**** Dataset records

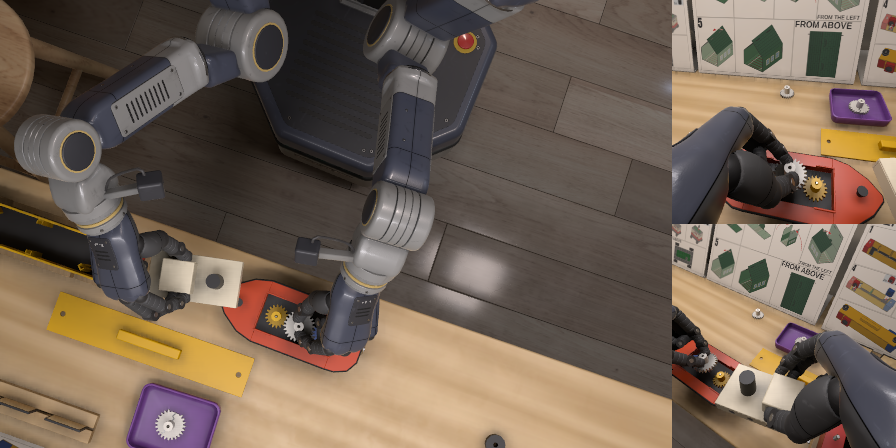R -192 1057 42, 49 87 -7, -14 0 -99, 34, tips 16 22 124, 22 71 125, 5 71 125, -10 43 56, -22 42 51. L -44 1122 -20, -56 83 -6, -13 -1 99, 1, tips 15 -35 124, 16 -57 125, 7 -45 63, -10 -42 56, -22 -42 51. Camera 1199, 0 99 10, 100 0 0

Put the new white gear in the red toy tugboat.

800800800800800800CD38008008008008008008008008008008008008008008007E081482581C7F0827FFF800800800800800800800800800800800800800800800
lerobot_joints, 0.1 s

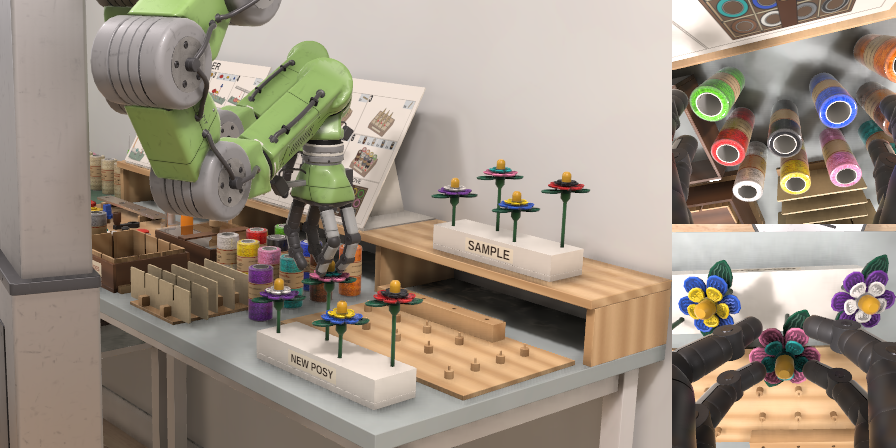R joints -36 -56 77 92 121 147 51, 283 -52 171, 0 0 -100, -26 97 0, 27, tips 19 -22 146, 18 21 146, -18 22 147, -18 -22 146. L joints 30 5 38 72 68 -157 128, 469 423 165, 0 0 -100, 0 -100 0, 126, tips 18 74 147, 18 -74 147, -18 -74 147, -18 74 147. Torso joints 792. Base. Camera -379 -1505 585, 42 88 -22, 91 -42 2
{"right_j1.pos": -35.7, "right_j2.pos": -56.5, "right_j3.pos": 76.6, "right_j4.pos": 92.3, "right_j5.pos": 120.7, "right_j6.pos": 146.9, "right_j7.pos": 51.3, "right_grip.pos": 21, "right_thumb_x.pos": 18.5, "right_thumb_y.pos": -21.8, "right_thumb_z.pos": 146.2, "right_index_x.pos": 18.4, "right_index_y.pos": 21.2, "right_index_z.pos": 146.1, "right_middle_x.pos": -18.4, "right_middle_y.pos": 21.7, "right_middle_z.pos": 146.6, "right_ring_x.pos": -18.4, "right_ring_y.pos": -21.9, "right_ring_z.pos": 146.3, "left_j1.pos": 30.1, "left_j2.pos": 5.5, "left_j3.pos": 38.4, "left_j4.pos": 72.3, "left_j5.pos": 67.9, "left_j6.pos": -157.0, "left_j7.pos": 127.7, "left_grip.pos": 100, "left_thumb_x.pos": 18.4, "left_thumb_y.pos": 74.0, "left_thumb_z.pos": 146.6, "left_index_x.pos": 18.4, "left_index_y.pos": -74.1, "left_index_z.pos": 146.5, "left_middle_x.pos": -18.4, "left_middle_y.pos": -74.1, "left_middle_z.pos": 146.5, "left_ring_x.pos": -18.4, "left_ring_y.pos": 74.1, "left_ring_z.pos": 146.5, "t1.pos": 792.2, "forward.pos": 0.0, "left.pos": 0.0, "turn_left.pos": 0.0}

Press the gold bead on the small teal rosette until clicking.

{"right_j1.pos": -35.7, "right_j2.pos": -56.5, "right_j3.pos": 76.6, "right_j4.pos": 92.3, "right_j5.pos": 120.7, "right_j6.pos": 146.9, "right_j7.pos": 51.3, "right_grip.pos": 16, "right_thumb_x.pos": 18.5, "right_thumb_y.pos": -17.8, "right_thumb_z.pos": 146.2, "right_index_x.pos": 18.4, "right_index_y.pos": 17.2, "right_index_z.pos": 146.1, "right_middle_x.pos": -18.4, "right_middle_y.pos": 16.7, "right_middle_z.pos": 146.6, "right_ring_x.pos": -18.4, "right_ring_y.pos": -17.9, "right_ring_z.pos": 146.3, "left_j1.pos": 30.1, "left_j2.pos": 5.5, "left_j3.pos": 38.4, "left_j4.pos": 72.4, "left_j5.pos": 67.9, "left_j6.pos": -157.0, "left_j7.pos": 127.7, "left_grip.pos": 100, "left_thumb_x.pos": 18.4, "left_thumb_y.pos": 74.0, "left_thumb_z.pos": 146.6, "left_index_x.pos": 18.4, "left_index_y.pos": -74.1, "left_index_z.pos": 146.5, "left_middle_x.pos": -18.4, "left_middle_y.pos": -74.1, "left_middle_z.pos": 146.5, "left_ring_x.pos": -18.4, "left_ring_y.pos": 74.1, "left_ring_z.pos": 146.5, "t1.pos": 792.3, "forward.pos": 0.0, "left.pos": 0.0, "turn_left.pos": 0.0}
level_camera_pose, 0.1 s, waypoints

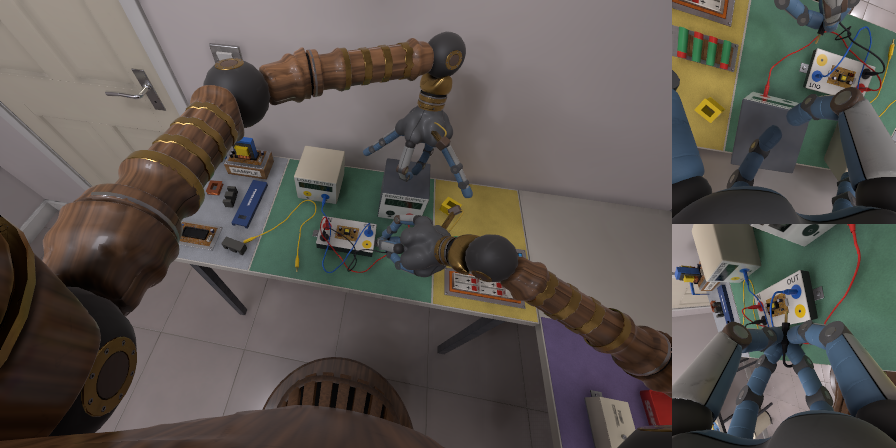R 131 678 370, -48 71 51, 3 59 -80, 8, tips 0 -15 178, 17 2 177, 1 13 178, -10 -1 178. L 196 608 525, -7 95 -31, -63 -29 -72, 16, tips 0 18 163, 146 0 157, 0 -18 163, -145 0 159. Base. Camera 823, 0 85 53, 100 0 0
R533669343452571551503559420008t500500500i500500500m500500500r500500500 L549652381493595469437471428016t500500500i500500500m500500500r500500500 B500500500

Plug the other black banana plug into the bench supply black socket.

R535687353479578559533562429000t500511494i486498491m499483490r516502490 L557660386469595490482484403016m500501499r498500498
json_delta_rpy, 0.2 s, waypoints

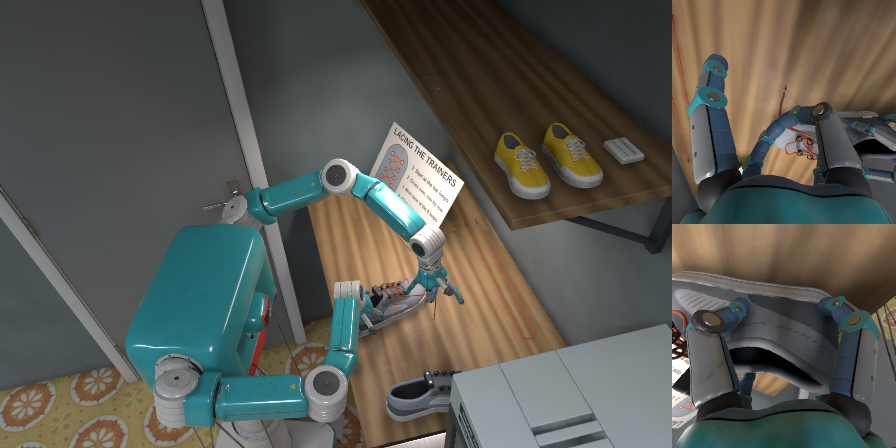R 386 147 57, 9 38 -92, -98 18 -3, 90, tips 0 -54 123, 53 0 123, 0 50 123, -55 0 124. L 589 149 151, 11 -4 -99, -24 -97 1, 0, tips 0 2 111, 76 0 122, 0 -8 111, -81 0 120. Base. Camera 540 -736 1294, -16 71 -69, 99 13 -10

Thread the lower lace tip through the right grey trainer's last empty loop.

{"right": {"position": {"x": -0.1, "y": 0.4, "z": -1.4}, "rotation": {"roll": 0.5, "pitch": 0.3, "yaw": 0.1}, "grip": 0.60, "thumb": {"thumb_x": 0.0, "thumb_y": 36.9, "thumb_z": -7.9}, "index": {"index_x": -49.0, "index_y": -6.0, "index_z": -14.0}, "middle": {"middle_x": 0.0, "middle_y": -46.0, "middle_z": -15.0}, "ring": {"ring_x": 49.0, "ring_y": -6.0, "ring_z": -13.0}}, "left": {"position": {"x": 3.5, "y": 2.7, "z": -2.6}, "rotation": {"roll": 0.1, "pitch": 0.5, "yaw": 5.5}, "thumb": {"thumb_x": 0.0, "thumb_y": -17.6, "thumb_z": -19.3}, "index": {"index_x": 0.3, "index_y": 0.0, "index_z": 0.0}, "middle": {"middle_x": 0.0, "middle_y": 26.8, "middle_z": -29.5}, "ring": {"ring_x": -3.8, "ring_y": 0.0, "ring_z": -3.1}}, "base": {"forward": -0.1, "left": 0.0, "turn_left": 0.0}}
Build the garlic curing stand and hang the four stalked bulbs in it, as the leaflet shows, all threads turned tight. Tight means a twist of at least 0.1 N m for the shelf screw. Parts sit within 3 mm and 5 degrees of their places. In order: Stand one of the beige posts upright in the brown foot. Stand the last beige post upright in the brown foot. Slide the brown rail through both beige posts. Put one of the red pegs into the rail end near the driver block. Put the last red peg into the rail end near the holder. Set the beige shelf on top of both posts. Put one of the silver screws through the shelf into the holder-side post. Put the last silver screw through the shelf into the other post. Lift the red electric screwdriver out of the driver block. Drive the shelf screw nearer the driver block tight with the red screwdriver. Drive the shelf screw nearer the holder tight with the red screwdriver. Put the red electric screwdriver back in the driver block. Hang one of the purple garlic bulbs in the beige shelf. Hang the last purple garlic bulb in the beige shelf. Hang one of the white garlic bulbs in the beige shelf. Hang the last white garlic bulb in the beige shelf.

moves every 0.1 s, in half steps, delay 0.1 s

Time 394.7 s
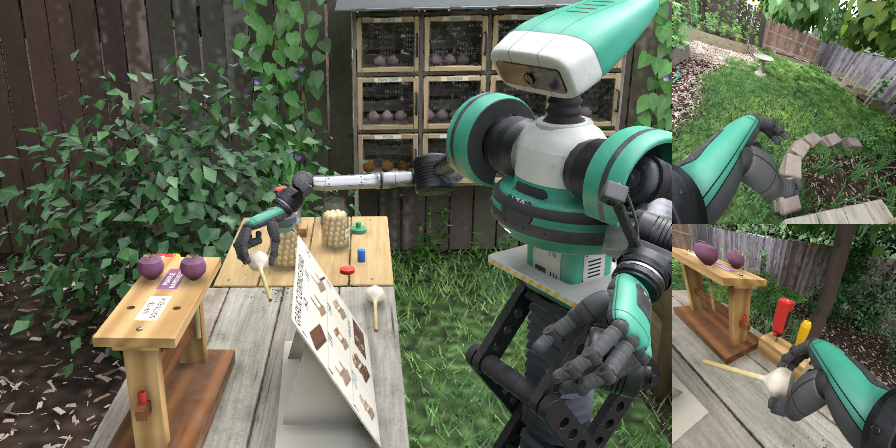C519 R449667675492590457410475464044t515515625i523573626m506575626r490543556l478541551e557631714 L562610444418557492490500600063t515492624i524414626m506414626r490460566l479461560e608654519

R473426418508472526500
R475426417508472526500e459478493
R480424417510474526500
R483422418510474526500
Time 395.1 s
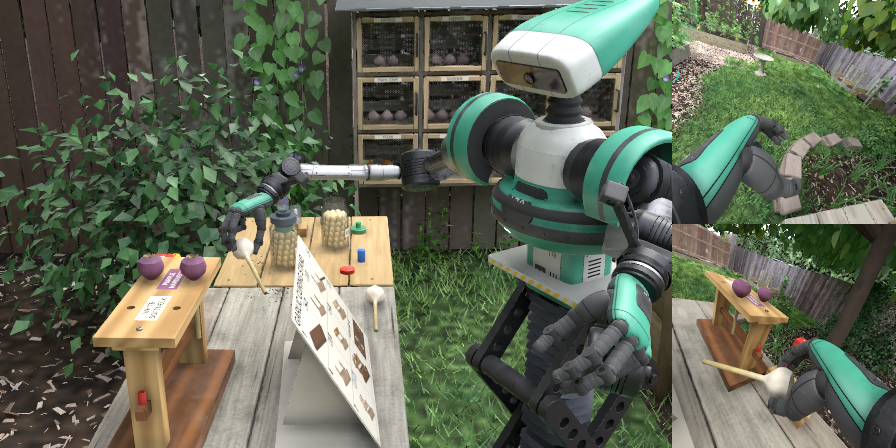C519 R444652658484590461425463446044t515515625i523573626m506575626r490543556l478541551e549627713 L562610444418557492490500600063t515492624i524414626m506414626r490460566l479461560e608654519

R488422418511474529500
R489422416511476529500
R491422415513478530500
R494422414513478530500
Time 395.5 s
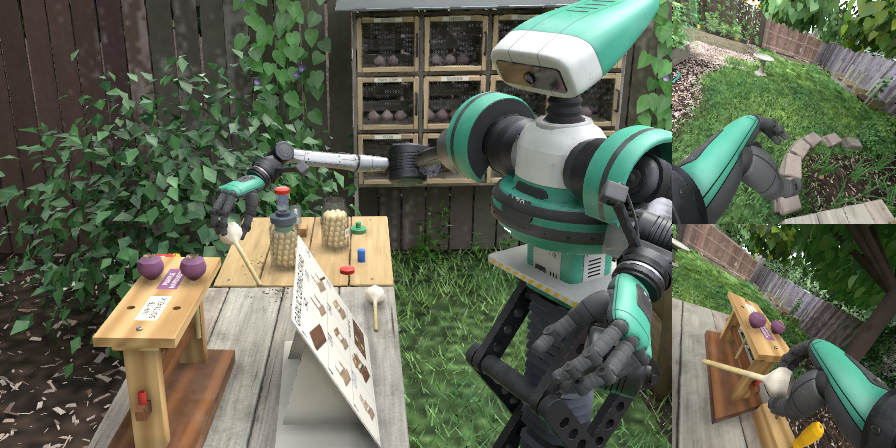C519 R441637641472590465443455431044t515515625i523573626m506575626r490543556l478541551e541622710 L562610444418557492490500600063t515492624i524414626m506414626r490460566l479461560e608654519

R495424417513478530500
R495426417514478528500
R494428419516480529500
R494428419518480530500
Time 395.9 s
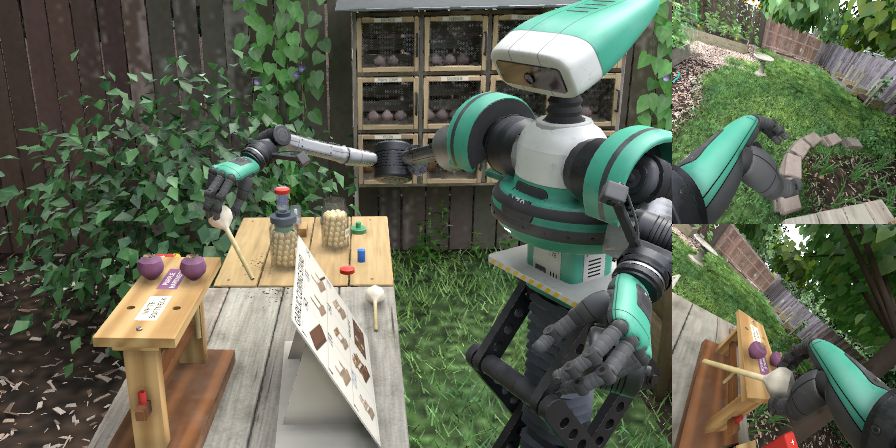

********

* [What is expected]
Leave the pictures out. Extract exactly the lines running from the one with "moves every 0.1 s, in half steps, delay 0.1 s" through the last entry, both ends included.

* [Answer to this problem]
moves every 0.1 s, in half steps, delay 0.1 s

Time 394.7 s
C519 R449667675492590457410475464044t515515625i523573626m506575626r490543556l478541551e557631714 L562610444418557492490500600063t515492624i524414626m506414626r490460566l479461560e608654519

R473426418508472526500
R475426417508472526500e459478493
R480424417510474526500
R483422418510474526500
Time 395.1 s
C519 R444652658484590461425463446044t515515625i523573626m506575626r490543556l478541551e549627713 L562610444418557492490500600063t515492624i524414626m506414626r490460566l479461560e608654519

R488422418511474529500
R489422416511476529500
R491422415513478530500
R494422414513478530500
Time 395.5 s
C519 R441637641472590465443455431044t515515625i523573626m506575626r490543556l478541551e541622710 L562610444418557492490500600063t515492624i524414626m506414626r490460566l479461560e608654519

R495424417513478530500
R495426417514478528500
R494428419516480529500
R494428419518480530500
Time 395.9 s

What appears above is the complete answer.